KV Publishing- Ostfront Panzers 2: Belorussia 1943-44
Authors: Alexander Tomzov, Aleksey Nechaev, Victor Ukhov, Sergey Malina
Translations: Lee Archer & Vyacheslav Kozitsyn
Softcover, 96 pages with 124 black and white photographs and color artwork
This is the second book in the "Ostfront Panzers" series by this relatively new company out of Russia and is focused on Wehrmacht AFVs in the territory of Belorussia. It is a softcover book in A4 landscape format and the photos vary in size from one to four per page and are crisp in detail despite the age of the photos. The captions are excellent and highly detailed and informative. As mentioned before, the book is reminiscent of the excellent Panzerwrecks series and the fact that Lee Archer is involved in editing gives further credence to the quality of what is inside. Interspersed throughout are color images of certain vehicles and tactical symbols created by Alexey Stefanov that help in understanding the content.

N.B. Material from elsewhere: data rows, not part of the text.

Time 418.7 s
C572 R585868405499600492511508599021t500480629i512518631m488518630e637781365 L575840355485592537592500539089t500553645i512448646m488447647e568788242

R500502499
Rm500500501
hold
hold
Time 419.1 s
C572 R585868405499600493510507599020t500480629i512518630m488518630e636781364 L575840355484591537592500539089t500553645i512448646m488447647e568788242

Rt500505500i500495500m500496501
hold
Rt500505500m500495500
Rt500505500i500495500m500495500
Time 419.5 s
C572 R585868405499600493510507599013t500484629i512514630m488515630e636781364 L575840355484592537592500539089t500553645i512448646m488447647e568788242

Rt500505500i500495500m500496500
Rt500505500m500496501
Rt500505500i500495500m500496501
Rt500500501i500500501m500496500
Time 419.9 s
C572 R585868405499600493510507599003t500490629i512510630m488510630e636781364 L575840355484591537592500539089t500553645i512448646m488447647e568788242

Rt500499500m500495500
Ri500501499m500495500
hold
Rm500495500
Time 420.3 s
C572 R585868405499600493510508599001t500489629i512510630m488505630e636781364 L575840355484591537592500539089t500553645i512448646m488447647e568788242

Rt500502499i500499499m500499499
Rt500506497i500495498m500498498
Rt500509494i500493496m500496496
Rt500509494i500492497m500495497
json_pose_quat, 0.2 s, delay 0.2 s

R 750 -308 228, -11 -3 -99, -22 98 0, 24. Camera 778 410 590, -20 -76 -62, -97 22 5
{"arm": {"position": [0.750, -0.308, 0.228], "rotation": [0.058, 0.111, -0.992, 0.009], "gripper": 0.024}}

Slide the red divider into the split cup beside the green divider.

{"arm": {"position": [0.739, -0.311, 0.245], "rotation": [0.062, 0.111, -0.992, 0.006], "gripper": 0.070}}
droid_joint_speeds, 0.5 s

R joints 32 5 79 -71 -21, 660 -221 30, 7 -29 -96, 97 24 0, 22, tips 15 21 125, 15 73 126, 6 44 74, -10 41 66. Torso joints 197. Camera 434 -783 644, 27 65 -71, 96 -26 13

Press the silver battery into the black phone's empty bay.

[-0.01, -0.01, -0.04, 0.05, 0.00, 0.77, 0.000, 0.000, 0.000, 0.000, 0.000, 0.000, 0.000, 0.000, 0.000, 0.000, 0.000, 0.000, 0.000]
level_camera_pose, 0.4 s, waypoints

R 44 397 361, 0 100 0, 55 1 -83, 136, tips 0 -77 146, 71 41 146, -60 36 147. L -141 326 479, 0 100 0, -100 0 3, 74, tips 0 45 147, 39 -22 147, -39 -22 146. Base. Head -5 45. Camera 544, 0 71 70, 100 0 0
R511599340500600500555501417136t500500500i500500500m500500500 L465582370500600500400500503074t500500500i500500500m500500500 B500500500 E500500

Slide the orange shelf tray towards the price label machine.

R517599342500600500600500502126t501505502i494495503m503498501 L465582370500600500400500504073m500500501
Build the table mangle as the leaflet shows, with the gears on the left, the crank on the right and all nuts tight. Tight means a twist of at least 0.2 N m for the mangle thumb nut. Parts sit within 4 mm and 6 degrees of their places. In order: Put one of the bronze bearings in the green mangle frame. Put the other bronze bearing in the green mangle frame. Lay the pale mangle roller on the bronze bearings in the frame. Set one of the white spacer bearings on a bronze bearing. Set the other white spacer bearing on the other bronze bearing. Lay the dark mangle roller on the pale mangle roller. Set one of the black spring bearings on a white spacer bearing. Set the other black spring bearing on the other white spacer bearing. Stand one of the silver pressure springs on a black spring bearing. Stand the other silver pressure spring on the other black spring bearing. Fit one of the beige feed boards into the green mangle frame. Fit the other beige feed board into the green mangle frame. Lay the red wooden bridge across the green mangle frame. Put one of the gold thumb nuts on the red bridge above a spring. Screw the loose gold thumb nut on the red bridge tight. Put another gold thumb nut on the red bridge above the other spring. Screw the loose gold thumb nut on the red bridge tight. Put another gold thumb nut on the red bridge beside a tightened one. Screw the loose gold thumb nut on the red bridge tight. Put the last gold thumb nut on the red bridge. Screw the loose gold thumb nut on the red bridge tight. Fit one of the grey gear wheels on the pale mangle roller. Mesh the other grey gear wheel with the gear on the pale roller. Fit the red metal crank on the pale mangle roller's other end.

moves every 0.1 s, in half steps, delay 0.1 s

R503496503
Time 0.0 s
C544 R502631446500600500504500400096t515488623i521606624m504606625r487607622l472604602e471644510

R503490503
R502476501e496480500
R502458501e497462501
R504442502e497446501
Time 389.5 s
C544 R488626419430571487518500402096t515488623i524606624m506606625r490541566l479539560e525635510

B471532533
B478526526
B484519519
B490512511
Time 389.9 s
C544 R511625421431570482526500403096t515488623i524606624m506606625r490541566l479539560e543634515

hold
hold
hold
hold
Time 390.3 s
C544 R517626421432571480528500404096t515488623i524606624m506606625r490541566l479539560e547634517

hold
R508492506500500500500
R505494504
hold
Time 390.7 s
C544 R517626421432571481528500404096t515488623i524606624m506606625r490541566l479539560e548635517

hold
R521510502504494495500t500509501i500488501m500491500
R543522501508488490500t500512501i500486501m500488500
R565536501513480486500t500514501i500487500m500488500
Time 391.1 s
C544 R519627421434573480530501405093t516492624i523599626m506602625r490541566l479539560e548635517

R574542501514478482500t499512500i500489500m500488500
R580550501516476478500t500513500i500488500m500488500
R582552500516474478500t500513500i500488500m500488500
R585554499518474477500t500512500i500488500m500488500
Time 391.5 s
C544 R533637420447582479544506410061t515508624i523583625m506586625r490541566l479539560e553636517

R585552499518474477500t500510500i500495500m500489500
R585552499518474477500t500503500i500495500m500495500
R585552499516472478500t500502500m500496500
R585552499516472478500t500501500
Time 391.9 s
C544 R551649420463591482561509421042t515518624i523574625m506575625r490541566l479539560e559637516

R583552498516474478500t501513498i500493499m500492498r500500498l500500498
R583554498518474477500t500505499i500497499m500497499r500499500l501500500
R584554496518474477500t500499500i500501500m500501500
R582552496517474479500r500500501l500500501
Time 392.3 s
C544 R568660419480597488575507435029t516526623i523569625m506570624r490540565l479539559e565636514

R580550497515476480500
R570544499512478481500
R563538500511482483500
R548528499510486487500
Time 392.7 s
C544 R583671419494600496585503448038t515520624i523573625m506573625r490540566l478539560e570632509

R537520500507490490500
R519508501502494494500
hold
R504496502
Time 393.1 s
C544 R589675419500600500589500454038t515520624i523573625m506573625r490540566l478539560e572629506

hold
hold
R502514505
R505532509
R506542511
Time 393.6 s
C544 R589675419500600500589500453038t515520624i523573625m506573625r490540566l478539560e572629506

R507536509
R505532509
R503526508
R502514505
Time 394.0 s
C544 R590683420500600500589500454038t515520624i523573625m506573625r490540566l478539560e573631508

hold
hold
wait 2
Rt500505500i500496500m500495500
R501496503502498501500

Example of color tactical symbols
The focus of many of the photos are the intense autumn and winter battles in the Gomel and Vitebsk regions, the encirclement near Bobruysk, Minsk, and the defeat near Shklov. Photos come from both sides in the conflict and some include stills from Soviet newsreels. I don't recognize any of them as being previously published and as mentioned before, the captions really help clarify what you are seeing. Even to the point of relating certain markings and words in the photos that I truly cannot see with my Mk 1 eyeballs without magnification. Being as how some were taken by soldiers with their personal cameras, there are some images that are washed out or blurry-- but seeing these photos as they are is better than not having them at all to be sure.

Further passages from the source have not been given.